Granular tools (10+) vs coarse tools (3). Granular improves selection accuracy but inflates schema tokens in every request. Measure wrong-tool rate on a golden set.
Version tool descriptions in a registry (lookup_order@v3). A/B description changes like any API contract—with eval gates before full rollout.
Validate argument length and rate-limit per tool. search_policy with a 10KB query is a DoS vector against your vector DB.
Tool categories: read / write / compute + confirmation for writes
Classify every tool by side-effect profile.

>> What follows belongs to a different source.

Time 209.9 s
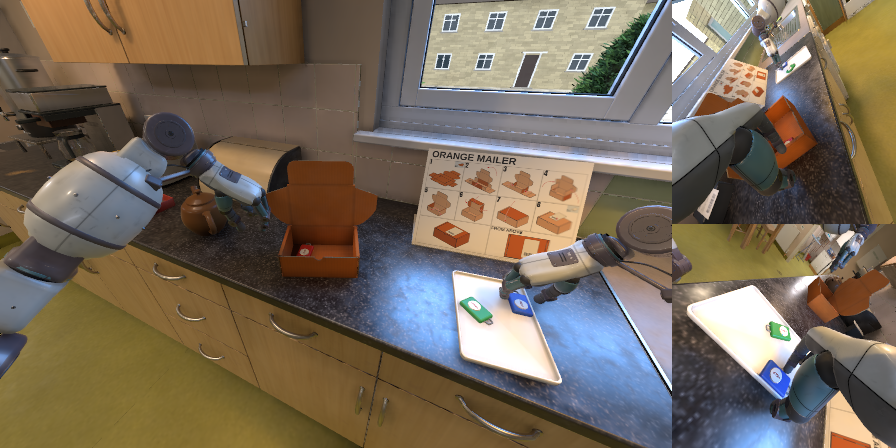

Read tools query state; write tools mutate external systems; compute tools run deterministic logic with no external IO. Apply different guardrails: parallelize reads; serialize writes; require human confirmation before high-stakes mutations.
Category matrix
| Category | Examples | Parallel? | HITL? | Idempotency |
|---|---|---|---|---|
| Read | lookup_order, search_policy, get_balance | Yes | No | Optional (cache keys) |
| Write | issue_refund, send_email, update_address | No (or queued) | Yes for high impact | Required |
| Compute | calculate_shipping, format_table, validate_iban | Yes | No | N/A (pure function) |
Confirmation pattern for writes
- Model calls write tool → router intercepts before execute.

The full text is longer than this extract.